By Tres York
One of the more interesting financial services debates taking place in Washington, D.C. this year is the Office of the Comptroller of the Currency’s (OCC) decision to accept applications from payments companies to obtain a national bank charter.
This would preempt state regulatory authority and grant national bank status to companies that do not accept deposits as traditional banks do.
Acting Comptroller of the Currency Brian Brooks argues that extending national bank charters to payments companies would increase efficiency in the licensing process, promote technological innovation and provide more options to consumers. The new system would bypass the careful licensing process that states have created to regulate financial technology (fintech) and payments companies, as well as preempt the measures that states have implemented to protect consumers.

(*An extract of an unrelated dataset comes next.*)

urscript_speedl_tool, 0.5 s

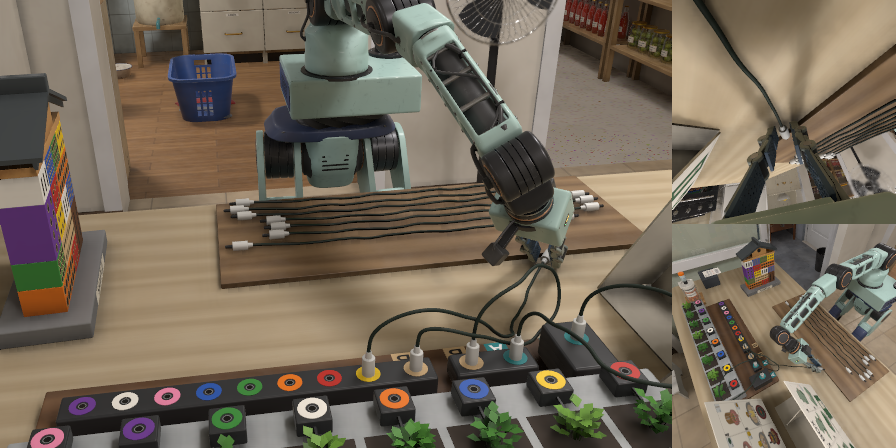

According to the Conference of State Bank Supervisors, 79% of all U.S. banks are regulated at the state level, and states are the primary regulators of “nonbank” companies, which include fintech companies, money transmitters and mortgage lenders. The oversight conducted by states of nonbank financial companies has been effective in providing strong consumer protections by examining each company during the licensure process, as well as through state usury laws and other consumer protection measures. This proven system and the protections that come with it would be hampered by any fintech or payments charter that the OCC implements.
NCSL strongly supports the preservation of the dual banking system that was established by Congress and believes that the system enables state governments to apply laws and regulations that best serves the needs of local economies and citizens. Furthermore, any federal preemption of state banking authority should only be done by Congress, not federal agencies like the OCC.
In May 2019, the U.S. District Court for the Southern District of New York rejected the OCC’s attempt to create a charter for fintech companies by stating, “[the] business of banking” as written in the National Bank Act “unambiguously requires receiving deposits as an aspect of the business,” among other things. The issue is still in litigation and whether we see a change in administration or the composition of Congress this election year, this issue is not going away any time soon.
States have clearly demonstrated over the last decade that they are best equipped to charter and regulate nonbank financial companies during this period of incredible technological innovation. While consumers want options, they also want to be protected. Through the regulatory system that states have crafted, both of those goals have been achieved.
Tres York is a policy specialist in NCSL’s State-Federal Relations Division.